Wissen Sie wie viele Bürgerinnen sich in Traiskirchen in Selbstquarantäne befinden?

Bürgermeister Babler: Da sprechen sie einen wunden Punkt an. Wir wissen behördlich, dass sich rund 140 Personen in Selbstquarantäne befinden. Ich frage mich, was machen diese Menschen, wenn sie niemanden haben, der sie versorgt. Sie werden gezwungen sein, kurz einmal Lebensmittel kaufen zu gehen. Daher habe ich bei der Bezirksbehörde urgiert, dass wir als Bürgermeister wissen müssen, wer sich infiziert hat. Das ist datentechnisch ein hochsensibles Gebiet, aber im Rahmen der Amtsverschwiegenheit könnten wir dann die Menschen in Quarantäne offensiv unterstützen. Man darf nicht vergessen, dass Kranke stigmatisiert werden und niemand gerne freiwillig um Unterstützung bittet. Mein Appell an die Behörde ist daher, dass wir diese Daten bekommen, um den Menschen in Quarantäne helfen können.

Die Schulkinder werden, obwohl Betreuung in allen Schulen angeboten wird, fast ausschließlich zu Hause unterrichtet, was zu großen Spannungen führt? Wie gehen Sie damit in Traiskirchen um?

Bürgermeister Babler: Es geht darum, dass man eine solidarische Stadtgemeinschaft pflegt und aufeinander schaut und niemanden zurücklässt. Das gilt für einen Geflüchteten genauso wie für eine alleinerziehende Mutter, die mit zwei Kindern auf 55 m2 sitzt und jetzt versucht, Beruf und die Bildung ihrer Kinder unter einen Hut zu bringen.

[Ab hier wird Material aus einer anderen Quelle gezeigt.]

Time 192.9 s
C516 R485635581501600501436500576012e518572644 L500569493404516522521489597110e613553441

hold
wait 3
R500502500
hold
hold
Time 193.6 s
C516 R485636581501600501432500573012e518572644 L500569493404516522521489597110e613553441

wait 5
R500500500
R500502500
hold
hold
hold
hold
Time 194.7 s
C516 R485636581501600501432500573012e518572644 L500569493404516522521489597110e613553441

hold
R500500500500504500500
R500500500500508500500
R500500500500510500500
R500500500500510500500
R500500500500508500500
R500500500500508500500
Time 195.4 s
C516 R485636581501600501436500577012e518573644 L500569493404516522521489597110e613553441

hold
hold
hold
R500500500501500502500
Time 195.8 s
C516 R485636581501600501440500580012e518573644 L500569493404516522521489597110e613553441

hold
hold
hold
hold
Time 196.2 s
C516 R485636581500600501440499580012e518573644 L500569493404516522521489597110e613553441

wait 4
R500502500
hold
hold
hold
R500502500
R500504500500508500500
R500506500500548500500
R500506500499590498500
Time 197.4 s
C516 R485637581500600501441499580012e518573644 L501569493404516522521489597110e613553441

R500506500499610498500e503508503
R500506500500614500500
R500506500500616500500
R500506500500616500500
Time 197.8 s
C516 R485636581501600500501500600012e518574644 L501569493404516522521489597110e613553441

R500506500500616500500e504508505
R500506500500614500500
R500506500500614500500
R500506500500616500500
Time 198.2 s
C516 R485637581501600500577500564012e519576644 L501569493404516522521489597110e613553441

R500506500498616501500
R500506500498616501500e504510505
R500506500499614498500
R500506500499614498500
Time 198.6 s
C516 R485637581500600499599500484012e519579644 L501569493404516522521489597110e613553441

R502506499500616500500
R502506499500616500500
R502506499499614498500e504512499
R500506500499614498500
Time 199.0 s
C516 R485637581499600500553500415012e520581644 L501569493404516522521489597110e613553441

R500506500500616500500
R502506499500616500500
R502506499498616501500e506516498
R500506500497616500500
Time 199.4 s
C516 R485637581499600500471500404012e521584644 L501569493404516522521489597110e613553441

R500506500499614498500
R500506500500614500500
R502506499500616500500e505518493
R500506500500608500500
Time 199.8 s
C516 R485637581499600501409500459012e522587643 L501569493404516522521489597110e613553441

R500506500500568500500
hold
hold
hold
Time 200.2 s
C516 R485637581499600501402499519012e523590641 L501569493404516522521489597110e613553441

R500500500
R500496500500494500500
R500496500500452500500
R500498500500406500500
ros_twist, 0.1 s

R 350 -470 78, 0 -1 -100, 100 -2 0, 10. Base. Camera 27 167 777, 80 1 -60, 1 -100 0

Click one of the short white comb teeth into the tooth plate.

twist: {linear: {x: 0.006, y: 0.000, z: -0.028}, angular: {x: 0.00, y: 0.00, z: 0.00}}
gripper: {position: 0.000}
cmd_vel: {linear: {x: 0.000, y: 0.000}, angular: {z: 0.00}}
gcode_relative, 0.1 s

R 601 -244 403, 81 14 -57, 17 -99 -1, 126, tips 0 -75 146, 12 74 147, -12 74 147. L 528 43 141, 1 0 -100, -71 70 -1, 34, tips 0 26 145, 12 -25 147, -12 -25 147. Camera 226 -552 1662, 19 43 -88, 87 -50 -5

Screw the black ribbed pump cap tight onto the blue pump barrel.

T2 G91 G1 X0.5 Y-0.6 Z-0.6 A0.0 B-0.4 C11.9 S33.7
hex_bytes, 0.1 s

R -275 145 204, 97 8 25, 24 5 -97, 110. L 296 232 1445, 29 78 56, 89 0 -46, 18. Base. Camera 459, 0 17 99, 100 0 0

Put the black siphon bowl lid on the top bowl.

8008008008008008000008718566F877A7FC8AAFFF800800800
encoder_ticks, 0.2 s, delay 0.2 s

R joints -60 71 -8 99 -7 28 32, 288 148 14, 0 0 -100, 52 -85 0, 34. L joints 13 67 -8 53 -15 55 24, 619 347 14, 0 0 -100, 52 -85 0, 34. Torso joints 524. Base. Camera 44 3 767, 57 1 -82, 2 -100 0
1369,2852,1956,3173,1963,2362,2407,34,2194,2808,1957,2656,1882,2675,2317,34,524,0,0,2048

Im Kontakt mit unseren 20 Bildungseinrichtungen sehe ich wie von allen Seiten immer mehr Druck aufgebaut wird. Ich bin am Überlegen, ob man nicht den Kindern tatsächlich ein Jahr schenken sollte, generell. Einfach um diesen Druck herauszunehmen. Das ist völlig wahnsinnig. Wir sprechen von einer der größten Gesundheitsgefährdungen. Mir ist bewusst, dass aus neoliberaler Sicht die Idee undenkbar ist.

Dieses Zusammenleben auf engstem Raum und der Druck von dort aus Leistungen im Bildungs- und Arbeitsbereich abzuliefern, kann zu gewaltsamen Auseinandersetzungen in den Familien führen. Haben sie auf diesem Gebiet Initiativen gesetzt?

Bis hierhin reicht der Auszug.